Human evolution; early ancestor probable upright posture (Introduction)

by dhw, Sunday, September 22, 2019, 10:41 (1899 days ago) @ David Turell

dhw:: Interesting that this is a European fossil. Since there are different types of hominin and homo, one might conclude that different apes evolved differently in different parts of the world. One would expect transitional species to have moved among branches as well as on the ground, and (re your second bold) why should we presume that Rudapithecus did not descend from an all-fours ape? Somewhere along the line, some apes descended from the trees and took to bipedalism. We do not have, and are unlikely to find, a complete set of fossils for every single stage of descent!

DAVID: You are correct. Fossils are few. However on page 258 of my book, Atheist Delusion is Dr. Fuller's exposition of a transitional vertebrae of a hominid form from 21 million years ago in a monkey fossil.
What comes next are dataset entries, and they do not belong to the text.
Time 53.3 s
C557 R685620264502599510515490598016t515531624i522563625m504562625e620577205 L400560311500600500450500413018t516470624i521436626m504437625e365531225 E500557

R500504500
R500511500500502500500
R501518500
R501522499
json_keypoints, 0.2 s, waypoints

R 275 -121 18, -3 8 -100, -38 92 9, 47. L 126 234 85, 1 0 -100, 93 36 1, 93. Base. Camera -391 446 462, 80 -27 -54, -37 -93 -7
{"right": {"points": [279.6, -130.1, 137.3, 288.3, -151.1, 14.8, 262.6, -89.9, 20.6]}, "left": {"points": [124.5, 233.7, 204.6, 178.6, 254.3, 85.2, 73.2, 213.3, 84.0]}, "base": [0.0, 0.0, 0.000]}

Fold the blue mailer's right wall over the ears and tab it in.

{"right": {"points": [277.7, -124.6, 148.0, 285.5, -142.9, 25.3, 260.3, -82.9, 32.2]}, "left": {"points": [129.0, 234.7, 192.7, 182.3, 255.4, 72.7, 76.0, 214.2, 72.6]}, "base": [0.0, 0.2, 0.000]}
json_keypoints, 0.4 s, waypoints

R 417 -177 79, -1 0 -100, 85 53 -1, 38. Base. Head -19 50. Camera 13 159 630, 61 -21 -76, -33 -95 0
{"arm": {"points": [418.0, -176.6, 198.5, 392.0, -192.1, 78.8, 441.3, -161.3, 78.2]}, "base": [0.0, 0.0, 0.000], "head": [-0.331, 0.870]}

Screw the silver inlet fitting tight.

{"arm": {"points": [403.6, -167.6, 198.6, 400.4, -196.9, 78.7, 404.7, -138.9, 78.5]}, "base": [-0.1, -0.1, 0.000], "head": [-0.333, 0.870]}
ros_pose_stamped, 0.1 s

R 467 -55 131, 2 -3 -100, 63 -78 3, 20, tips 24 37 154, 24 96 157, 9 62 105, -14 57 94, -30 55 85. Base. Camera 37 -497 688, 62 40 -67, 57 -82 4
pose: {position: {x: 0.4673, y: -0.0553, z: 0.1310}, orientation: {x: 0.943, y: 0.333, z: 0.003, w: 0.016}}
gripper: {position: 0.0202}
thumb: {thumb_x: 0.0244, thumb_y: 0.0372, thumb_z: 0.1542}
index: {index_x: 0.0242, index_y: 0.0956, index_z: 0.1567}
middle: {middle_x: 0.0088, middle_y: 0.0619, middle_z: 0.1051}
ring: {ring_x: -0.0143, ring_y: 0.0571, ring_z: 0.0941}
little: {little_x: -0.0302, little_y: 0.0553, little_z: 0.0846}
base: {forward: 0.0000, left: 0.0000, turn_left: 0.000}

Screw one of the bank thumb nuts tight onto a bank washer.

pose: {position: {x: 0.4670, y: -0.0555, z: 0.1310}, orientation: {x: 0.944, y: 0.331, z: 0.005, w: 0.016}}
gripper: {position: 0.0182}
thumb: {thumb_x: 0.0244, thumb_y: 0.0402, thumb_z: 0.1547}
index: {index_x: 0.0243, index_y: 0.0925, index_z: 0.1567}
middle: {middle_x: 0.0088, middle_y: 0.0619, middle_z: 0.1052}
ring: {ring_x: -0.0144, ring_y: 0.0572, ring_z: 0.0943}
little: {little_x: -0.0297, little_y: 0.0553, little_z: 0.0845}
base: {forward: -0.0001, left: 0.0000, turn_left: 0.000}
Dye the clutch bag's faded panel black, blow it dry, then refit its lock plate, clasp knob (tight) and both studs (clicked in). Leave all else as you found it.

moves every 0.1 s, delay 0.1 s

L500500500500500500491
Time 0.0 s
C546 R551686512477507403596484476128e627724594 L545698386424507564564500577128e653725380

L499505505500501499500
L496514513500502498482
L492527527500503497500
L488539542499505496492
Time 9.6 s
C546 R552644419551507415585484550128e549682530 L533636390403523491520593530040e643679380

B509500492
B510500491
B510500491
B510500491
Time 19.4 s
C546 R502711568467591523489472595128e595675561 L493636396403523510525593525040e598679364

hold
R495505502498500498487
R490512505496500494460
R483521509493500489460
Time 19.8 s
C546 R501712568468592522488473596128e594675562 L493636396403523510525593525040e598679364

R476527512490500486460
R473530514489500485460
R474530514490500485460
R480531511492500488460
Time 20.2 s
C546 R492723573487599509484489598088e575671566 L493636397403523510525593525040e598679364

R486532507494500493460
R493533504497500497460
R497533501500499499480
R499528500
Again well before descending the trees.

How do you know it was “well before descending the trees”? Even monkeys descend from the trees! We have absolutely no way of knowing how long all these different apes and hominids spent up the trees and down on the ground!

DAVID: So i repeat my comment:
DAVID: The path to bipedalism obviously started well before the brain enlarged but allowed the hands to become more developed ahead of time, anticipating the further development of the brain's enlargement and capacity for mental development. It didn't require movement to the Savannah to develop as previously proposed, noting my bolds above. I view this as God engineering evolution in a logical fashion ten million years ago.

dhw: Maybe there was more than one path to bipedalism, but I would agree with the whole of your first sentence except for the cryptic "ahead of time", for which I would substitute "when needed": it is logical that the move to a new environment engendered bipedalism, giving rise to new requirements, and so the rest followed on logically

DAVID: Again, the early evidence in time, although scattered, supports my approach not yours; I see preparatory changes, as the authors do, well ahead of the time to descend from the trees. You are still Darwinian in trying to find needs to drive evolution, while as Gould showed, all species arrive fully changed.

Yes indeed, I find it perfectly logical that organisms would change in response to need or to opportunity. Our classic example has always been the whale, and I find your theory that your God changed legs to flippers before the pre-whale entered the water almost laughable beside the theory that legs changed to flippers as a RESULT of the pre-whale entering the water (for whatever reason). The same applies to our various ancestors. I envisage them spending increasing amounts of time on the ground (for whatever reason), and their bodies adapting to cope with the different conditions. What do you mean by “fully changed”? All species (in the narrow sense of variations) are fully changed in the sense that they are individual, functioning life forms. You have referred us to p. 258 of your excellent The Atheist Delusion and to Dr Filler’s findings. I quote:

p. 258: “He demonstrates changes in lateral processes that begin to allow for the development of completely upright posture over the the course of the next 20 million years of evolution.”

It took 20 million years for the “complete change” we are discussing! And it took umpteen different “species” of hominid and homo to get there! And so apparently your always-in-control God, whose one purpose was to specially design H. sapiens, either preprogrammed all these different changes 3.8 billion years ago, or kept fiddling and twiddling with hominid/homo anatomies for 20 million years in anticipation of each change in their environment! No wonder you have no idea why he would have chosen this method of “evolving” (= special designing) the only thing he wanted to evolve.

xxxxxx

Under “Evolution and humans: big brain birth canal”:

QUOTE: Preliminary work on the pelvis of the recently discovered 1.98 million-year-old hominin Australopithecus sediba found it to possess a unique combination of Homo and Australopithecus-like features.

All complete in themselves, but suggestive of convergent evolution as each “species” works out its own evolutionary course.